You are viewing a plain text version of this content. The canonical link for it is here.
Posted to commits@spark.apache.org by li...@apache.org on 2017/07/15 03:16:08 UTC
spark git commit: [SPARK-21344][SQL] BinaryType comparison does
signed byte array comparison
Repository: spark
Updated Branches:
refs/heads/master 2d968a07d -> ac5d5d795
[SPARK-21344][SQL] BinaryType comparison does signed byte array comparison
## What changes were proposed in this pull request?
This PR fixes a wrong comparison for `BinaryType`. This PR enables unsigned comparison and unsigned prefix generation for an array for `BinaryType`. Previous implementations uses signed operations.

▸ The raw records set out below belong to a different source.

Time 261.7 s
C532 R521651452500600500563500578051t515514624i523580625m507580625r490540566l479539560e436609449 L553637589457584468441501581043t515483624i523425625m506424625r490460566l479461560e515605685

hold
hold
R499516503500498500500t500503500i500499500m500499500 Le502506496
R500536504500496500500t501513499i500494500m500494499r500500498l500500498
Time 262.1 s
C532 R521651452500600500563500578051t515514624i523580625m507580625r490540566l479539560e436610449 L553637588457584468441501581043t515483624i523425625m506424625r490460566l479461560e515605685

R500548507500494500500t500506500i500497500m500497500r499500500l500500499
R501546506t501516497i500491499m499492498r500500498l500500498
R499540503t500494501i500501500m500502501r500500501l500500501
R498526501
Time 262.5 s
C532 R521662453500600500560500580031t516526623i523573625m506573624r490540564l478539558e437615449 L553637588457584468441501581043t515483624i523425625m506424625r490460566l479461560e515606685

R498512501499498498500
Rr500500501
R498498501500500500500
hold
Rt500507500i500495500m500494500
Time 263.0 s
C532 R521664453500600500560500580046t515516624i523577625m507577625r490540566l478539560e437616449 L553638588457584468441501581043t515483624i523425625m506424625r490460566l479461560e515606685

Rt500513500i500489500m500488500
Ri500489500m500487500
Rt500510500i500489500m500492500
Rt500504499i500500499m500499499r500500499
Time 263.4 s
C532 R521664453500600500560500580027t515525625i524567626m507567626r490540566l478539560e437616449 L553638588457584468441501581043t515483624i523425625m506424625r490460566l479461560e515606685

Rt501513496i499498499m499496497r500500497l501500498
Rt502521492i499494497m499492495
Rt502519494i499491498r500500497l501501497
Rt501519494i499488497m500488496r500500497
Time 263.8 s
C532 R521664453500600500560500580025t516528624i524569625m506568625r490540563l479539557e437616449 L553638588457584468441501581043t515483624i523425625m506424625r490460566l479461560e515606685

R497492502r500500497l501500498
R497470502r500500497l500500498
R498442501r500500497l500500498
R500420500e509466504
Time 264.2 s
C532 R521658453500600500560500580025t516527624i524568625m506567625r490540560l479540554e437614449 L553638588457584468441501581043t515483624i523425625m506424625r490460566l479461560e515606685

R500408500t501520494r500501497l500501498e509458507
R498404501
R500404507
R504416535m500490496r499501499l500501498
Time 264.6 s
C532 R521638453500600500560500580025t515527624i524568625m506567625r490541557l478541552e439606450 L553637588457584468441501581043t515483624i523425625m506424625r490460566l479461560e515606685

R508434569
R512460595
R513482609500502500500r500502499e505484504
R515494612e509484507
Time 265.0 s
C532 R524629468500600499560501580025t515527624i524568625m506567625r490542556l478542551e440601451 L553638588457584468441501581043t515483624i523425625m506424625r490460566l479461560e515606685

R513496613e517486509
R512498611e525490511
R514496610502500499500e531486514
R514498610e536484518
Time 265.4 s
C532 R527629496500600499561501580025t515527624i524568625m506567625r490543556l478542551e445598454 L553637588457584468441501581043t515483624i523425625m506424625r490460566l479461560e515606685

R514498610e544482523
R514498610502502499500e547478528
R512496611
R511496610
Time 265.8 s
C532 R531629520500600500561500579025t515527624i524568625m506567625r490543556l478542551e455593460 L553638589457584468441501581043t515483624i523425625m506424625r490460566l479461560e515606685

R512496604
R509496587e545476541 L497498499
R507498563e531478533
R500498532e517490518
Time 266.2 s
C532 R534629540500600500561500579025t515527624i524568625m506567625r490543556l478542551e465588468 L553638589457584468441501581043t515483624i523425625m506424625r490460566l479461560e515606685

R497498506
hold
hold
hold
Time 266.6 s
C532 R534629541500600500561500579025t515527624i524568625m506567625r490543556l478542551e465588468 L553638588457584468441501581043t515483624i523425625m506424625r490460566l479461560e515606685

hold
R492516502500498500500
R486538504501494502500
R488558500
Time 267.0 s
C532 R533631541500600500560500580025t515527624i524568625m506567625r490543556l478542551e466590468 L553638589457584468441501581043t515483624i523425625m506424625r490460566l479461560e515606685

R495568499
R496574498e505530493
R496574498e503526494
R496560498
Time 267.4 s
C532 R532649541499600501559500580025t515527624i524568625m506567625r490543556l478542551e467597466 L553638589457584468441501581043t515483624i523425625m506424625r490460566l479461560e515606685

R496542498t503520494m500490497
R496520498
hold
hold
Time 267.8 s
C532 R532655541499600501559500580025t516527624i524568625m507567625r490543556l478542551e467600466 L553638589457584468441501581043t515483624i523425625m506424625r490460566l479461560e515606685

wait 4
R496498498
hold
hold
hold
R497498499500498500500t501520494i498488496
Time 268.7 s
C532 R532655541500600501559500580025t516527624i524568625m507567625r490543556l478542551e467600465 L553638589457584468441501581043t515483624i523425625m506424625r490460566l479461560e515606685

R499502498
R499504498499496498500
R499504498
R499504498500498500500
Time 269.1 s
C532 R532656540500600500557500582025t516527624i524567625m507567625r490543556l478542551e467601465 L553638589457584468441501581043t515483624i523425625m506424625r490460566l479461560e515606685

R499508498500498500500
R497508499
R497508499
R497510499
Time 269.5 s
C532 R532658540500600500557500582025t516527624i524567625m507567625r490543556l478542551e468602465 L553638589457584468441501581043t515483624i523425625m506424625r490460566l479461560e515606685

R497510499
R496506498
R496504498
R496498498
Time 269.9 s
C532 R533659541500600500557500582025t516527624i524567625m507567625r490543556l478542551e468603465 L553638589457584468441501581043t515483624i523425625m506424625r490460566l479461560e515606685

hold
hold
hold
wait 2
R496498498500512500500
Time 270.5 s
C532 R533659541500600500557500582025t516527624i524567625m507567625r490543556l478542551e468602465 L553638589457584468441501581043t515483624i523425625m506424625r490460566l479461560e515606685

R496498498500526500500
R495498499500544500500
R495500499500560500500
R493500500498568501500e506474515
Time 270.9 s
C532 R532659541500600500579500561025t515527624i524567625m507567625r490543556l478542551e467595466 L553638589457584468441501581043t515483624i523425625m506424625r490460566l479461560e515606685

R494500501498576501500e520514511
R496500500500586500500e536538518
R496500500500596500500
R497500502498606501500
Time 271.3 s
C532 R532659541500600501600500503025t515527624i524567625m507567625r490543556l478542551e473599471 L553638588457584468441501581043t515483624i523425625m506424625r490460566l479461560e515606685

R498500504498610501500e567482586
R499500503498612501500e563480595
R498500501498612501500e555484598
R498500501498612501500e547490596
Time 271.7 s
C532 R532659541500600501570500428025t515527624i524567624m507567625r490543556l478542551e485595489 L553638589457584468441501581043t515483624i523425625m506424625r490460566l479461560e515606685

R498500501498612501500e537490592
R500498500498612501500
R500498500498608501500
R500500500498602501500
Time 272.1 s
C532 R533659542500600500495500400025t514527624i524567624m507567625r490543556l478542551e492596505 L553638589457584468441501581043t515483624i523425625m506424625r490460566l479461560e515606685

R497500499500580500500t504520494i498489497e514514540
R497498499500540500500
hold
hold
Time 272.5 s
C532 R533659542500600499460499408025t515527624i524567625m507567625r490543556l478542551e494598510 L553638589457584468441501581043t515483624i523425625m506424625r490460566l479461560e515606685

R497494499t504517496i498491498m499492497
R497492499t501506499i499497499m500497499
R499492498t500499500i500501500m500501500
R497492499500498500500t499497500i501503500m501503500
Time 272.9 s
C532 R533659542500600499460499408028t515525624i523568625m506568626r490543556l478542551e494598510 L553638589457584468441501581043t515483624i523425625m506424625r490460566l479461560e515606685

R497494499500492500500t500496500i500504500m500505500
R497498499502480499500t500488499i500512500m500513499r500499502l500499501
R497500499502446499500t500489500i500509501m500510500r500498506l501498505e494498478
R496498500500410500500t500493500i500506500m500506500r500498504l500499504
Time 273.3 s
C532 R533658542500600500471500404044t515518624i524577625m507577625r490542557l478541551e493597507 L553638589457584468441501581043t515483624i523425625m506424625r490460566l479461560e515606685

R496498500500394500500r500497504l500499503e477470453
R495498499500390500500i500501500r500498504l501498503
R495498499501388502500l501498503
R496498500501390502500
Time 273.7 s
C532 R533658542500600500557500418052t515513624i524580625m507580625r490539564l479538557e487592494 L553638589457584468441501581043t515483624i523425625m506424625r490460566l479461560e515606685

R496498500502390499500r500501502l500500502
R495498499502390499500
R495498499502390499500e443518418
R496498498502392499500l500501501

## How was this patch tested?
Added a test suite in `OrderingSuite`.
Author: Kazuaki Ishizaki <is...@jp.ibm.com>
Closes #18571 from kiszk/SPARK-21344.
Project: http://git-wip-us.apache.org/repos/asf/spark/repo
Commit: http://git-wip-us.apache.org/repos/asf/spark/commit/ac5d5d79
Tree: http://git-wip-us.apache.org/repos/asf/spark/tree/ac5d5d79
Diff: http://git-wip-us.apache.org/repos/asf/spark/diff/ac5d5d79
Branch: refs/heads/master
Commit: ac5d5d795909061a17e056696cf0ef87d9e65dd1
Parents: 2d968a0
Author: Kazuaki Ishizaki <is...@jp.ibm.com>
Authored: Fri Jul 14 20:16:04 2017 -0700
Committer: gatorsmile <ga...@gmail.com>
Committed: Fri Jul 14 20:16:04 2017 -0700
----------------------------------------------------------------------
.../org/apache/spark/unsafe/types/ByteArray.java | 2 +-
.../unsafe/sort/PrefixComparatorsSuite.scala | 17 ++++++++++++++++-
.../spark/sql/catalyst/util/TypeUtils.scala | 4 +++-
.../sql/catalyst/expressions/OrderingSuite.scala | 19 +++++++++++++++++++
.../resources/sql-tests/inputs/comparator.sql | 3 +++
.../sql-tests/results/comparator.sql.out | 18 ++++++++++++++++++
6 files changed, 60 insertions(+), 3 deletions(-)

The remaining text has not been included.